While The World Watches Terri
I normally don't post much about the things that really affect this family, mostly I end up griping about which kid annoyed me at the moment or if something in news has bothered me. Tonight is different, while the world watches Terri Schiavo, my family is facing the same loss.
UPDATE:Richard Burnaby Hugh Dyott left us Tuesday afternoon. Obituary can be found here
My parents divorced when I was seven, I don't remember much of "them" being together except some brief glimpses into vacations and random flashbacks of a mundane childhood. Of course I remember the airport that I spent a good early part of my life on, but that's immaterial to this story.
After my parents divorced, my mom dated a few guys but finally met an Englishman several years her senior. I, being the spolied rotten ten year old I was/still am took some delight in making this "pseudo-daddy-replacement" pay for anything I could think of. And that he did. Quite often, all through my childhood my mom and Richard stuck it out as I went through a mundane adolescence.

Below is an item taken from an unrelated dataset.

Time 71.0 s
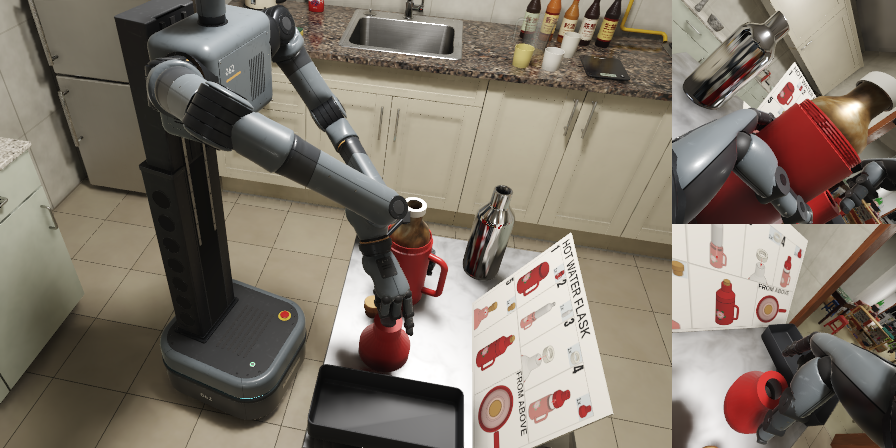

Over time, Richard became a huge part of the family. My animosity eventually waned, to the point where we could actually spend time together ranting on about futures in various industries. In the end, it was slightly comical that I chose a field that was almost solely based on his research that he had done thirty years prior.
But tonight, as the world watches Terri, we are watching Richard. A couple of months ago after my mom and Richard returned from a absolutely memorable trip to a conference to India, Richard fell ill and went into the hospital. After days of tests and biopsies, our worst fears came to light. Liver cancer, terminal, maybe a couple of years, no scratch that, maybe a couple of months. Go home now. Spend time together NOW.
A couple of weeks ago, I gathered the kids and told them what was going on. Grandpa Richard was very sick and he was not going to get better. You know, the point really hit home with me as I watched Hannah breakdown and wail for her grandfather, someone who has only been in her life a short time but has made a huge impact on her life. In fact, the hardest part of these events is watching it through my children's eyes as they mourn the loss of their grandfather.
But tonight, we're watching and waiting. E-mails come in from my aunt who has reached "Sainthood" by coming in from London and staying with my mom through this. We're not thinking day-to-day, but hour-to-hour as our time with Richard draws to a close.
But who was Dr. Richard Dyott? He was a pioneer in pioneer in fiber optics dating back to the 1960's, a son of a Englishman who spent his early childhood in Tientsin, China and a well respected and published engineer. And he was a friend, a grandpa, and someone who is being taken too soon from us.